增长的分类
今天看到一篇文章,来自“A study of Linux File System Evolution”, pdf文件在这里: https://www.usenix.org/system/files/login/articles/03_lu_010-017_final.pdf
他们将Linux的补丁进行了分类,筛选出针对文件系统的各种措施。
分类如下:
- bug fixes
- memory: incorrect handling of memory objects
- concurrency: incorrect concurrent behaviors
- semantic: incorrect design or implementation
- error code: missing or wrong error code handling
- performance improvements
- reliability enhancements
- new features
- maintenance and refactoring
针对的文件系统包括:ext3,JFS,ReiserFS,XFS,Btrfs
这个研究做的真的很厉害,先不说他们需要采集这些Patch,然后读它,还要分类,还要看看到底做了什么,这时间成本就不是一点点。再有,他们是针对不同的人开发的文件系统的研究,这样涵盖了这些做这些人的通病的问题,或者高概率出现问题的地方,通过对这些数据的了解和研究,可以为后来的人带来很多的经验,避免重复犯错。
补:文章最后说了这个项目耗时1年半。
文件系统分成几个逻辑组成部分,包括inodes,superblocks,journals.
更细致的划分为9个组件:
- data block allocation(balloc)
- directory management(dir)
- extent mapping(extent)
- file read and write operations(file)
- inode metadata(inode)
- transactional support(trans)
- superblock metadata(super)
- generic tree procedures(e.g:insert an entry, tree)

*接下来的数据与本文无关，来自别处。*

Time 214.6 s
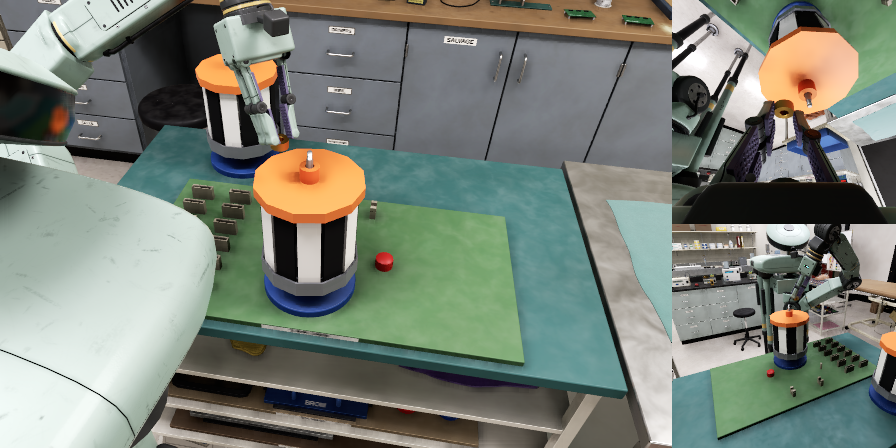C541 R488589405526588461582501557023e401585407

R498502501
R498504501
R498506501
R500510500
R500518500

- other supporting components
关于性能问题的技术分类:
- inefficient usage of synchronization methods(sync)
- smarter access strategies (access)
- I/O scheduling improvement(sched)
- scale on-disk and in-memory data structures(scale)
- data block allocation optimization(locality)

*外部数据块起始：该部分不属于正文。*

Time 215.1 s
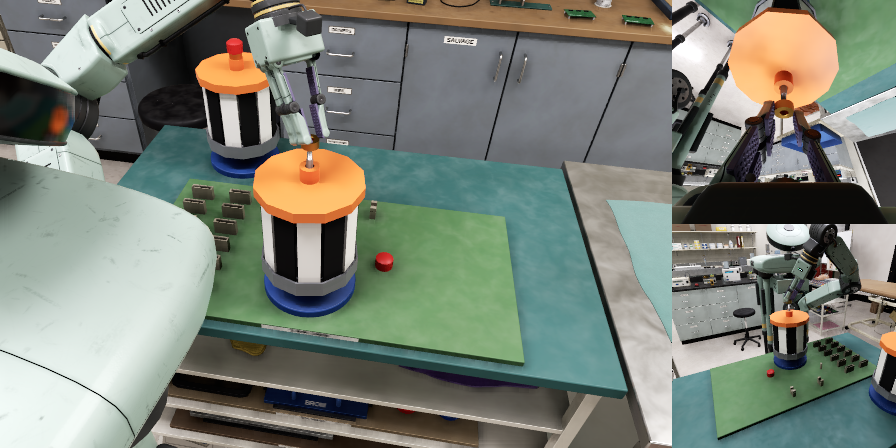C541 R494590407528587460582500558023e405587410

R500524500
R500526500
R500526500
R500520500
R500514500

- other performance techniques(other)
sync problem is more than a quarter of all performance patches across file systems. typical solutions used include removing a pair of unnecessary locks, using finer-grained locking, and replacing write locks with read/write locks.

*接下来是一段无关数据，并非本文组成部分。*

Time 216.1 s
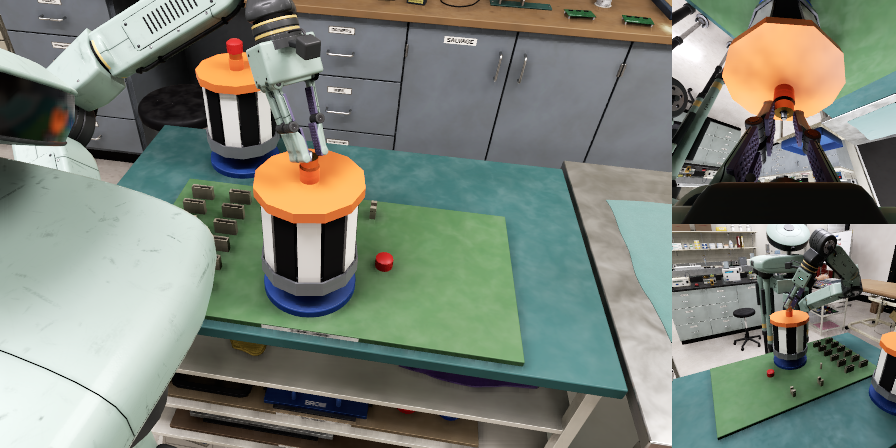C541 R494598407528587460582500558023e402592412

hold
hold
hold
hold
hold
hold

access patches use smart strategies to optimize performance, including caching and work avoidance. for example, ext3 caches metadata stats in memory, avoiding I/O. an example Btrfs, before searching for free blocks, the patch first checks whether there is enough free space, avoiding unnecessary work.
sched, improve I/O scheduling for better performance, such as batching of writes, opportunistic readahead, and avoiding unnecessary synchrony in I/O. sched patches utilize scalable on-disk and in-memory data structures, such as hash tables, trees, and per block-group structures.